Note, error_metrics (nor its functions) appear. Python does not by default import all modules within a package. One or more modules can be imported explicitly in the __init__.py file if desired. However, we can get the error_metrics module by importing it explicitly via

In [14]:
import my_package.error_metrics
print(type(my_package))
print(type(my_package.error_metrics))
<class 'module'>
<class 'module'>

Although my_package is nothing more than a directory on our filesystem, it appears as a module in Python, as does my_package.error_metrics. Usually, the modules accessed by the “dot” operation are called submodules but that is not an actual Python type.
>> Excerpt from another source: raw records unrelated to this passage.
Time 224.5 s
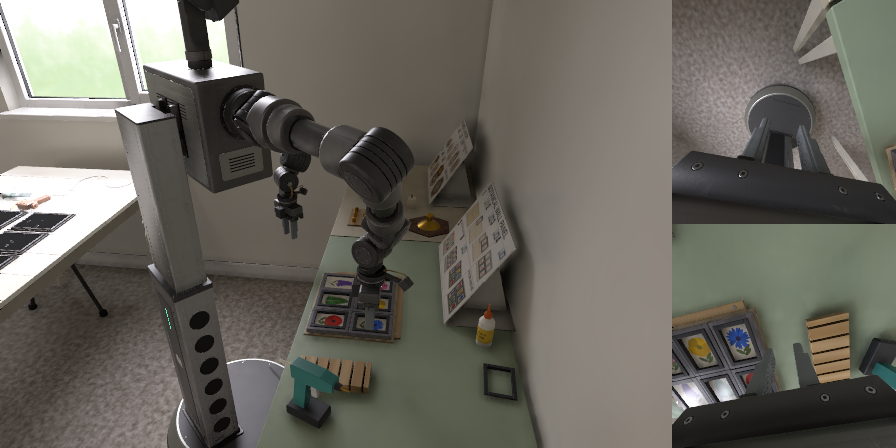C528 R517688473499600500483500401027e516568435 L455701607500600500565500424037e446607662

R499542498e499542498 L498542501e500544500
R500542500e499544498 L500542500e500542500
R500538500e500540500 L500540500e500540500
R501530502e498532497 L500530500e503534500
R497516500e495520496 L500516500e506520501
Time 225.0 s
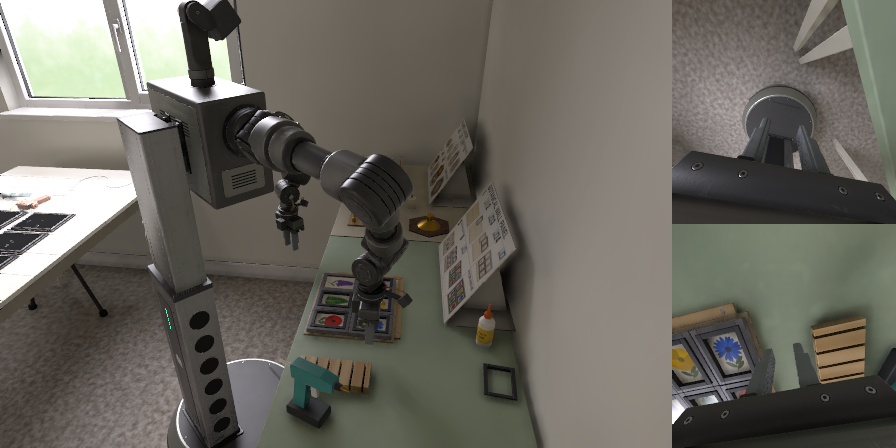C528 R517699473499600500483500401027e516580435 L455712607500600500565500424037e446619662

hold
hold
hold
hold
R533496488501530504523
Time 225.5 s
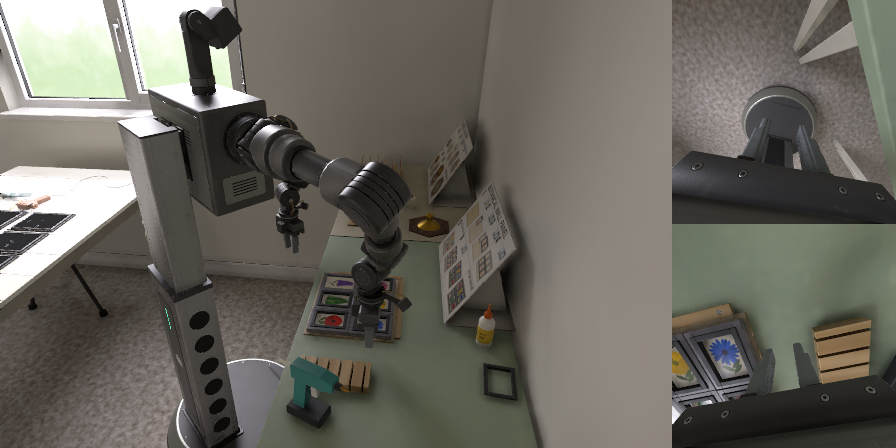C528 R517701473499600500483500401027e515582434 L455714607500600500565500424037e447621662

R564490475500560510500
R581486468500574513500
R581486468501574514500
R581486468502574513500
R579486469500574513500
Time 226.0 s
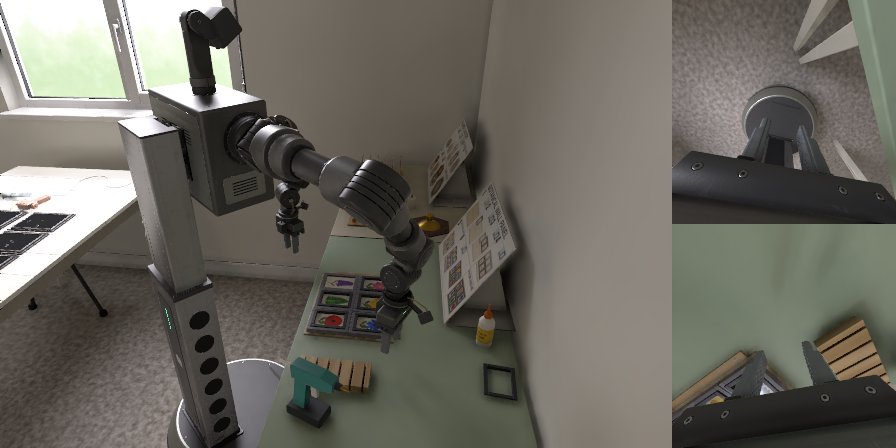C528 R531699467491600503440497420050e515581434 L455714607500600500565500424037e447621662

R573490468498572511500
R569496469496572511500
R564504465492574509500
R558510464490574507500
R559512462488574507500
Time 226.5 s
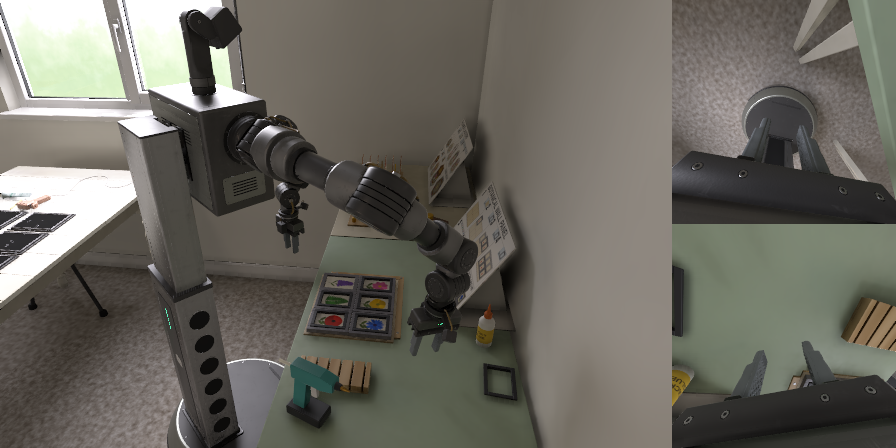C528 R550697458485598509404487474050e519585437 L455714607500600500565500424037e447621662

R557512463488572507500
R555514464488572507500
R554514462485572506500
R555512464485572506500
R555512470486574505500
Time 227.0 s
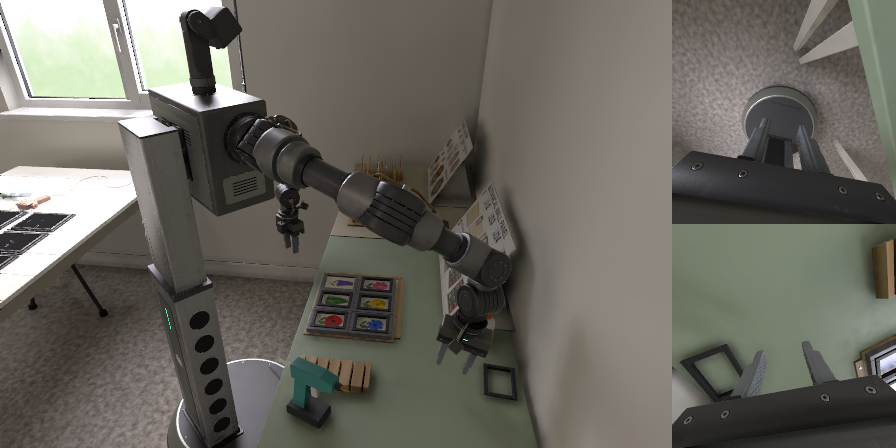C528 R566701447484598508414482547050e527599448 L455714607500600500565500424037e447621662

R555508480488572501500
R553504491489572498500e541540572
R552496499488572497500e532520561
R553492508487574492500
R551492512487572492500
With my_module.error_metrics imported, the contents of my_package are now extended:

In [15]:
dir(my_package)
Out[15]:
['__builtins__',
 '__cached__',
 '__doc__',
 '__file__',
 '__loader__',
 '__name__',
 '__package__',
 '__path__',
 '__spec__',
 'error_metrics']

Hence, we can now execute, e.g.,

In [16]:
my_package.error_metrics.rms_error([0.1, -0.2, 0.3])
Out[16]:
0.37416573867739417

Further Reading

Python’s documentation is a good resource for those interested in more details on how to create and use modules and packages.